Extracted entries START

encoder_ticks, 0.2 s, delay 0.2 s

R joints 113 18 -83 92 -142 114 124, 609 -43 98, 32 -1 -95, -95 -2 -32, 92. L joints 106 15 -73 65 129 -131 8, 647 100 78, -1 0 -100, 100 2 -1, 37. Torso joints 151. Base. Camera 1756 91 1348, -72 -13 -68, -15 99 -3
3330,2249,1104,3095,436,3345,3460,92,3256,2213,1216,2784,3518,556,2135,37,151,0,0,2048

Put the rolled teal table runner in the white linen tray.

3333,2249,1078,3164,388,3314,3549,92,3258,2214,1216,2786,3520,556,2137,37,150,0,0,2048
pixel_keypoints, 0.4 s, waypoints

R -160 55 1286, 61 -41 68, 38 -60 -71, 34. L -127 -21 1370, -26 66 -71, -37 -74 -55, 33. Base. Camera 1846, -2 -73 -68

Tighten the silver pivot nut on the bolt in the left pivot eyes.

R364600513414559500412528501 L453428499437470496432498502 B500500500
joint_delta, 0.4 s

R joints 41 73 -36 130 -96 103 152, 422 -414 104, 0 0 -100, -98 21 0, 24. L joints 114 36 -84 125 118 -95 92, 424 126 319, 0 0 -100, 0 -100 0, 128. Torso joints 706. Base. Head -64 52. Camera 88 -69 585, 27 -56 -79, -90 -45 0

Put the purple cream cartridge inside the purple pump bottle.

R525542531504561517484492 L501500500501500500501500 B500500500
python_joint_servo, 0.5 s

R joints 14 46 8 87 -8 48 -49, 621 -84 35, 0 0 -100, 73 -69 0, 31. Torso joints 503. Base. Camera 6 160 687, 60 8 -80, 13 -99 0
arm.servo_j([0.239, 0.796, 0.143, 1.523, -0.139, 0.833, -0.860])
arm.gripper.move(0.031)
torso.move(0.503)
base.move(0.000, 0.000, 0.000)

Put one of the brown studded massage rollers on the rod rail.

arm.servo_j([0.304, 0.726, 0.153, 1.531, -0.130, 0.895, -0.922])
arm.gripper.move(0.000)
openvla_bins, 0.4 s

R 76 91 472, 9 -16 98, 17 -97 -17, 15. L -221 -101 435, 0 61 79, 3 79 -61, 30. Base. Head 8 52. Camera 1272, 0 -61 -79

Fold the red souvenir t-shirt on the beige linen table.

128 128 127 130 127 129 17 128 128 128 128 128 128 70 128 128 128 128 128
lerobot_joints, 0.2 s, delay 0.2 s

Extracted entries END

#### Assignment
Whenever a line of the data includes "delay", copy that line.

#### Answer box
encoder_ticks, 0.2 s, delay 0.2 s
lerobot_joints, 0.2 s, delay 0.2 s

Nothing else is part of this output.